Как пишет Ян, в ярославском архиве ему удалось найти любопытнейший документ – «Переписка по вопросам использования спецконтингента» от 1947 года. Краевед уточняет, что спецконтингент – это немецкие военнопленные. И добавляет:
«Я живу в доме, как раз построенном пленными немцами, недавно заказал в архиве всё, что связано с его строительством, и после поисков собственно и всплыла эта переписка».
События разворачивались следующим образом:
«30 декабря 1946 года управляющий "Ярославстроя" товарищ Белоруков запрашивает в управлении лагерей военнопленных немцев для работ на 1947 год. В Ярославль просит 700 человек, в Щербаков (Рыбинск) – 50 человек, на лесозаготовки в Переславском районе – 100 человек.
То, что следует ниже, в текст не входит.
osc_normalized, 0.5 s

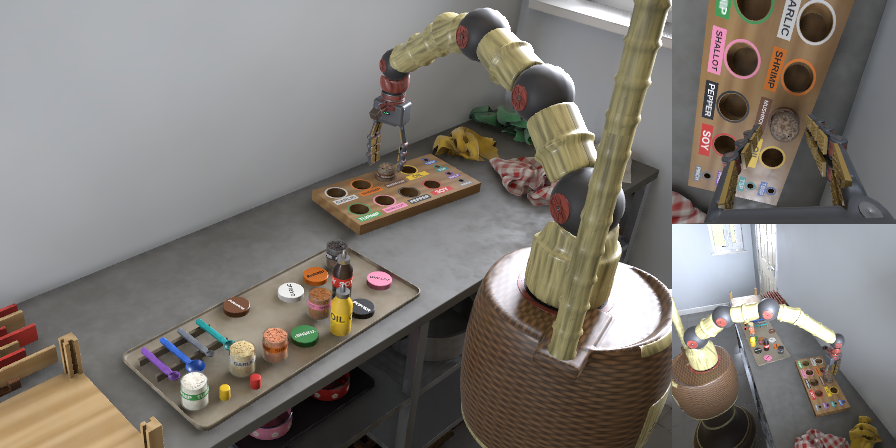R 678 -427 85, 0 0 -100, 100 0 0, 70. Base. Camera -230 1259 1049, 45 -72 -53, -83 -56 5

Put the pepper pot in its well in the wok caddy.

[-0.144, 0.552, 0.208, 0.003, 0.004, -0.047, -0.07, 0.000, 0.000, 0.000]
Интересен прилагающийся список, что же планировалось строить силами пленных в Ярославле – это и водоканал (предполагаю, он пострадал от бомбёжек и восстанавливался), и концертный зал (филармония на улице Максимова), и ряд жилых домов, и психбольница, и общага Меда, и "Дом Профессоров" (перекрёсток Революционной и Челюскинцев?), и ещё много чего».
Кроме того, содержатся факты и о том, что немцы работали в том числе и на погрузочно-разгрузочных работах на всех железнодорожных станциях и речных пристанях Ярославля, добывали песок в Крестах и гравий в районе Мясокомбината (на улице Пожарского) и Парижской Коммуны.
«Далее, в феврале 1947 года, товарищ Белоруков начинает ругаться с руководством лагеря, де, из 800 имеющихся пленных, в январе на работы дали только 300, а в феврале вообще никого, из-за чего стройки встали и "Ярославстрой" начал нести убытки. О чём товарищ Белоруков также пожаловался и в министерство, в Москву. Далее начальник лаготделения, старший лейтенант Дорофеев, отвечает товарищу Белорукову, что он сам дурак. Он де бы, и выделил немцев на работы, но товарищ Белоруков не создал для этого никаких условий – вместо положенных двух метров квадратных на человека в бараках у товарища Белорукова лишь один метр, кухни и столовой и вовсе нет, подопечные его едят на койках, моются в городских банях, так как нет ни своей бани, ни прачечной. Топлива нет, готовить не на чем, "в результате чего большая нервозность и неустойчивость в работе хозаппарата, частые срывы своевременного приготовления пищи". Далее товарищ Дорофеев пишет, что вот если к лету товарищ Белоруков построит два отдельных стоящих помещения, где будет кухня, столовая, парикмахерская, баня, прачечная, сушилка и комната отдыха – только тогда он и получит своих немцев. А пока – пшёл вон, дорогой товарищ Белоруков».
И судя по тому, что пленные немцы работали на ярославских стройках до начала 1950-х, товарищ Белоруков всё-таки создал необходимые условия, пишет Ян.
«Лично для меня тот факт, что дом строился немецкими военнопленными – это всегда дополнительный плюс, – продолжает Ян. – Как следует из ряда прочитанных мною мемуаров, даже в плену немцы работали качественно и на совесть, видимо, потому что это у них в крови – если что-то и делать, то делать хорошо. Такие дома, если их поддерживать, могут стоять и сотни лет, как, собственно, они стоят и в самой Германии».
В завершение своей публикации Ян Левин вспоминает историю своей бабушки, которая своё детство и молодость в войну и после неё провела в Тверицах:
«По её словам, немцы работали в её дворе на подсобных работах (кололи дрова, что-то грузили-таскали). Никакой ненависти к ним не было, наоборот, жалость и сострадание, их часто подкармливали. Идёт, стало быть, как-то она с подружками по улице Вологодской (проспект Авиаторов). Навстречу двое пленных немцев возвращаются с работ. Их никто не охранял – куда немец убежит из города в центре России? На обочине пасётся коза. Увидев козу, один из них шустро кинулся к ней, лёг головой под неё, и стал жадно доить вымя прямо к себе в рот. Оголодал...».
«Ярославль многогранен», – завершает Ян.